Vor 10 500 Zuschauern erzielte Kim Naidzinavicius mit fünf Treffern die meisten Tore für die Gastgeberinnen. Bei den Skandinavierinnen waren Ukrika Toft Hansen und Isabelle Gullden mit je vier Toren am erfolgreichsten.

Anders als am Vortag präsentierte sich das Team im Rückspiel in besserer Verfassung. In Göteborg hatten die deutschen Mädels um Kapitänin Anna Loerper reihenweise gute Tormöglichkeiten vergeben. In Hamburg sah es lange Zeit nach einem klaren Erfolg aus. Die Deutschen führten zu Beginn der zweiten Halbzeit mit sieben Toren, doch dann unterliefen ihnen in der Abwehr zunehmend Fehler. Zudem vergaben sie klare Torchancen. "Das ist eine schmerzliche und ärgerliche Niederlage", bilanzierte Biegler. "Im Moment sind wir nicht in der Lage, über längere Zeit die Qualitätsmerkmale abzurufen."

Biegler setzte das nicht nach Schweden mitgereiste Quartett Emily Bölk, Lone Fischer (beide Buxtehuder SV), Angie Geschke (VfL Oldenburg) und Isabell Klein (Nantes HB) ein.
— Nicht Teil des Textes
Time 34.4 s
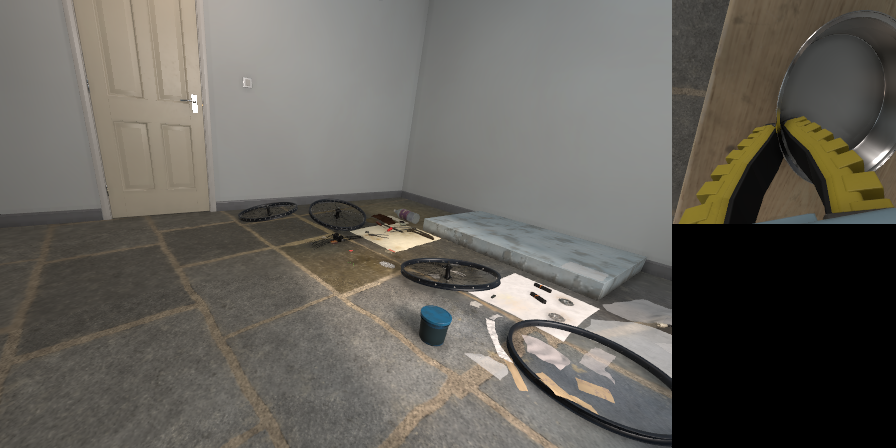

In der Schlussphase wurde die DHB-Auswahl immer hektischer und baute den Rivalen damit auf. Zudem brachten die zahlreichen Wechsel keine Ruhe ins Team.

Torfrau Katja Kramarczyk, die am Samstag ihren 33. Geburtstag beging, war erleichtert, die Niederlage schon am nächsten Tag beim Rückspiel in Hamburg revidieren zu können. "In Göteborg lief gar nichts", meinte die Torfrau, die in Hamburg von Clara Woltering ersetzt wurde, und versprach eine deutliche Steigerung. Dass ihre Mannschaft am Ende jedoch wieder leer ausging, konnte sie nicht fassen.

Schweden ist für das deutsche Team ein Dauerrivale. In den vergangenen vier Monaten hat die DHB-Auswahl fünfmal gegen die Skandinavierinnen gespielt. Ein Sieg, zwei Niederlagen und zwei Unentschieden stehen seither gegen den Olympia-Siebten zu Buche. Als Gastgeberinnen sind die Deutschen für die WM im Dezember qualifiziert und wollen sich über Testspiele und in der EM-Qualifikation den nötigen Feinschliff für das Turnier holen. Ziel vor heimischem Publikum ist der Gewinn einer Medaille. Dafür müsste man erneut eine Reise nach Hamburg antreten können, wo ein Halbfinale und das Finale ausgetragen werden. "Das ist möglich", sagte DHB-Präsident Andreas Michelmann.